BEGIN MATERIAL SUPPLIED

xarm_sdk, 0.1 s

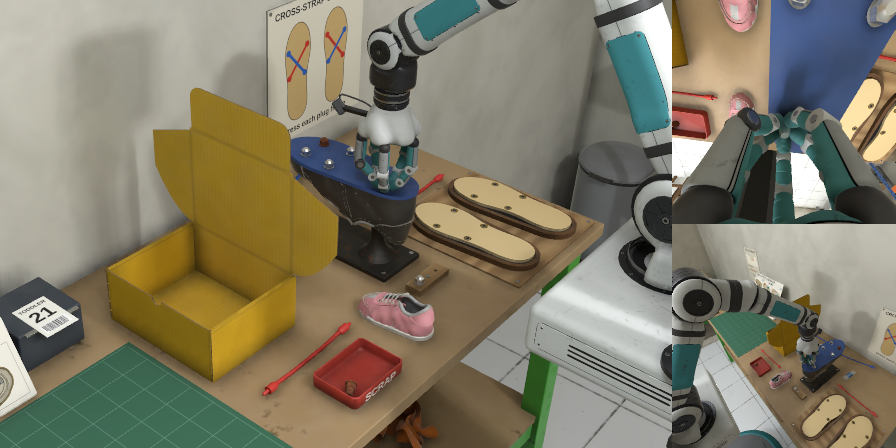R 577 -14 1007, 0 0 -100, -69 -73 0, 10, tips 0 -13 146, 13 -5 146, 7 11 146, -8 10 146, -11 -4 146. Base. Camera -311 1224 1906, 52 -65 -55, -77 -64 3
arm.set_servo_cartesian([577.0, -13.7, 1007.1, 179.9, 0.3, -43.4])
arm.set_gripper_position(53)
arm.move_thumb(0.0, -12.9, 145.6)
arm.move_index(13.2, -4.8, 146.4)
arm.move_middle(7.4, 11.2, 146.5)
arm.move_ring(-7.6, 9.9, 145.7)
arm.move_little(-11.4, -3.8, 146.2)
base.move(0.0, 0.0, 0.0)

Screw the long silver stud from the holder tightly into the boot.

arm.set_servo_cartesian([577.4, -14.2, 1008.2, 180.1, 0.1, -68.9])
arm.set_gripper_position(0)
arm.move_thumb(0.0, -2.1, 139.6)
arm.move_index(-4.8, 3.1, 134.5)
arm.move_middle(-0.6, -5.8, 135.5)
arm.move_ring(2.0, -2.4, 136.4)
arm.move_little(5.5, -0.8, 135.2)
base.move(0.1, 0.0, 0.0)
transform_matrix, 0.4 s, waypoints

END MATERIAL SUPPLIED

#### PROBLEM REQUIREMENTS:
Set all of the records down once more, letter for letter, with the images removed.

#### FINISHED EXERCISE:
xarm_sdk, 0.1 s

R 577 -14 1007, 0 0 -100, -69 -73 0, 10, tips 0 -13 146, 13 -5 146, 7 11 146, -8 10 146, -11 -4 146. Base. Camera -311 1224 1906, 52 -65 -55, -77 -64 3
arm.set_servo_cartesian([577.0, -13.7, 1007.1, 179.9, 0.3, -43.4])
arm.set_gripper_position(53)
arm.move_thumb(0.0, -12.9, 145.6)
arm.move_index(13.2, -4.8, 146.4)
arm.move_middle(7.4, 11.2, 146.5)
arm.move_ring(-7.6, 9.9, 145.7)
arm.move_little(-11.4, -3.8, 146.2)
base.move(0.0, 0.0, 0.0)

Screw the long silver stud from the holder tightly into the boot.

arm.set_servo_cartesian([577.4, -14.2, 1008.2, 180.1, 0.1, -68.9])
arm.set_gripper_position(0)
arm.move_thumb(0.0, -2.1, 139.6)
arm.move_index(-4.8, 3.1, 134.5)
arm.move_middle(-0.6, -5.8, 135.5)
arm.move_ring(2.0, -2.4, 136.4)
arm.move_little(5.5, -0.8, 135.2)
base.move(0.1, 0.0, 0.0)
transform_matrix, 0.4 s, waypoints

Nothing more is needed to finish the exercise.